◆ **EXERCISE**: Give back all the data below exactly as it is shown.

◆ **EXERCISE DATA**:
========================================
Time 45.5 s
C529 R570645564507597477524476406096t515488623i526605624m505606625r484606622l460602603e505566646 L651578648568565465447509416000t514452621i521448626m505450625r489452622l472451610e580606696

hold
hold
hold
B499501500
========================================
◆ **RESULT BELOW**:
Time 45.5 s
C529 R570645564507597477524476406096t515488623i526605624m505606625r484606622l460602603e505566646 L651578648568565465447509416000t514452621i521448626m505450625r489452622l472451610e580606696

hold
hold
hold
B499501500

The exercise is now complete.